– Appaltopoli, si torna in aula.
L’anno giudiziario viterbese riparte con la maxi operazione della forestale: 26 presunte gare truccate tra Viterbo e provincia per un totale di dodici milioni di euro.
Appalti a pochi privilegiati. Una ristretta cerchia di imprenditori che, per i pm Fabrizio Tucci e Stefano D’Arma, si sarebbero spartiti le gare disponibili con la complicità dei funzionari del Genio civile Roberto Lanzi e Gabriela Annesi.
Da qui, il nome del blitz “Genio e sregolatezza”, che tra l’ottobre e il novembre dell’anno scorso fece finire in arresto 13 persone tra imprenditori, i due funzionari del Genio e i due amministratori Adriano Santori e Luciano Cardoni, sindaco e assessore al Comune di Graffignano.
A processo vanno in otto: funzionari, amministratori e gli imprenditori Fabrizio Giraldo, Luca Amedeo Girotti, Angelo Anselmi e Giuliano Bilancini.

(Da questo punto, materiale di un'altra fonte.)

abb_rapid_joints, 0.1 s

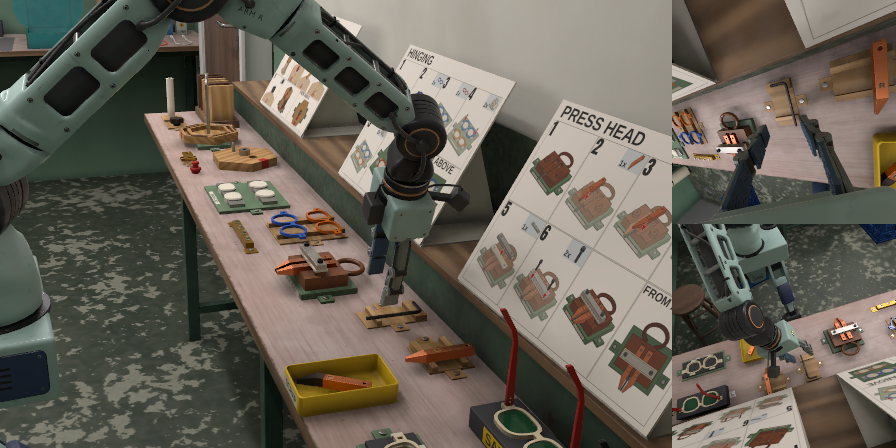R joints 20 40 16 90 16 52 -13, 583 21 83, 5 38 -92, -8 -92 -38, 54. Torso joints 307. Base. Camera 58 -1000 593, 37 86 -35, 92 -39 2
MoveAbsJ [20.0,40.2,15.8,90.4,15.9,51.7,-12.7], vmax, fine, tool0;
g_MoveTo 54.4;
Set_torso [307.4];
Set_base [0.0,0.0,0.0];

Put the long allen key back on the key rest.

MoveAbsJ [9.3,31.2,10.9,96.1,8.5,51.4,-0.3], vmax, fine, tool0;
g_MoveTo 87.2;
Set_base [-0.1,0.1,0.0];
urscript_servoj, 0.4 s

Patteggiamento imminente per i colleghi Roberto Tomassetti, Gianfranco e Daniela Chiavarino. All’appello mancano Marcello Rossi e Stefano Nicolai, entrambi titolari di imprese edili del Viterbese: per loro furono da subito arresti domiciliari, ma la loro posizione è ancora in bilico tra archiviazione e richiesta di rinvio a giudizio.
Imprevedibile l’udienza di oggi. Dopo i due rinvii precedenti, il problema di incompatibilità dei giudici sembra essere risolto. A formare il collegio saranno Eugenio Turco, il got (giudice onorario di tribunale) Filippo Nisi e il giudice civile Cesare Trapuzzano, delle ex sezioni distaccate di Civita e Montefiascone.
Le difese promettono una valanga di questioni da sollevare. Sicuramente sulla scelta dei pm di processare gli otto con rito immediato. Ma anche sulla proroga delle indagini e, probabilmente, sulle intercettazioni a carico degli imputati.
Resta, inoltre, aperta la questione dell’avvocato Samuele De Santis, difensore della funzionaria del Genio civile Gabriela Annesi. Il legale, indagato per estorsione, è attualmente sospeso dall’esercizio della professione. La sua cliente, al momento, non avrebbe ancora nominato un avvocato di fiducia. Anche per questo motivo, per qualche difensore l’udienza potrebbe essere a rischio.